We were at the top at 12.30pm…little we knew that was just half way. In flyboys we have thought of rapping the entire route since raps go parallel to the climb, but in Prime Rib the rap chains are the climbing anchors. There is lots of loose rock and boulders on the ledges (only caveat of the route if parties ahead of you are careless with walking on ledges or moving the rope) and with lots of parties coming behind we though would be a dick/dangerous move to drop ropes on all of them (we found out that the party behind us decided to rap anyway) a quick shower convinced us against rapping. 16miles to the car and we hadn’t stashed a bike or arrange a drive out… we caught the couple that started ahead of us at the end of the climb and as they had bikes at the top, they very kindly agreed to take my car keys and move the car from the parking lot (2xkm away)to the bottom of the FSR (only 13km away), so I could run down the 13km of FSR to the main road pick the car and drive back to pick Dave.

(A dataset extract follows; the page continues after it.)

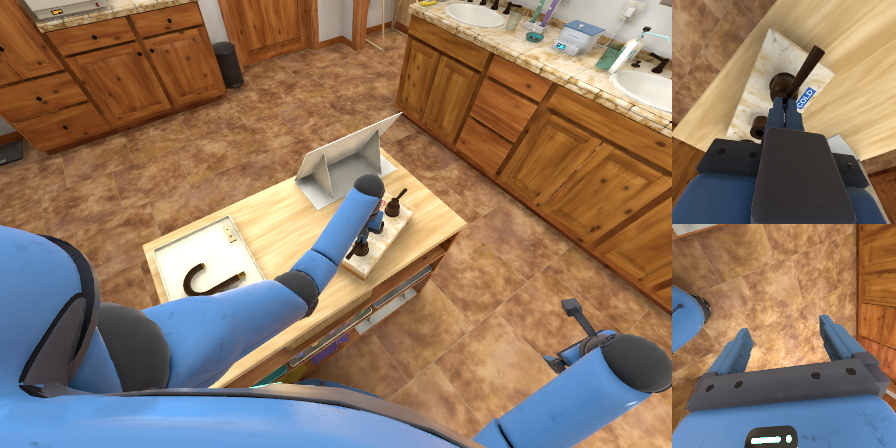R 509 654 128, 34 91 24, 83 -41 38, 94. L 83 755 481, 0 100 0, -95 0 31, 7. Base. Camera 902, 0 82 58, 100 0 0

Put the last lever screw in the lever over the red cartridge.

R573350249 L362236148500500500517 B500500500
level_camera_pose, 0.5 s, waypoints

Bad plan, I charged down running and got to the main road in about 1h I waited there another 30mins hoping that they would come back with my car to find that I must have passed them on the way down and they were behind me (didn’t ask too much, because they were trying to help so no place for complaining here, but must have a mechanical or stop for lunch or something cause despite running pretty fast it’s a very easy downhill road for a bike so no way I can outrun them even less put over half an hour on them) got the keys back hitchhiked back to the car (I got before them cycling)and drove back to the summit to pick up Dave…around 4pm. Completely destroyed and happy from the climb/downhill run combo we headed back to Vancouver. Maybe going on Canada day long weekend and 4th of July week in the States made it a bit overcrowded but with good start times should be easily avoidable, and so much better than top roping wet stuff in Squamish. Awesome two routes! Discovered that Mazama is full of climbing not just the famous two long multipitches that see all the traffic but single pitch stuff (the local climbing shop sells a booklet for it) so it’s a great home-base to explore the Washington Pass for alpine climbing and then chill doing some sport climbing. To be repeated soon for sure!!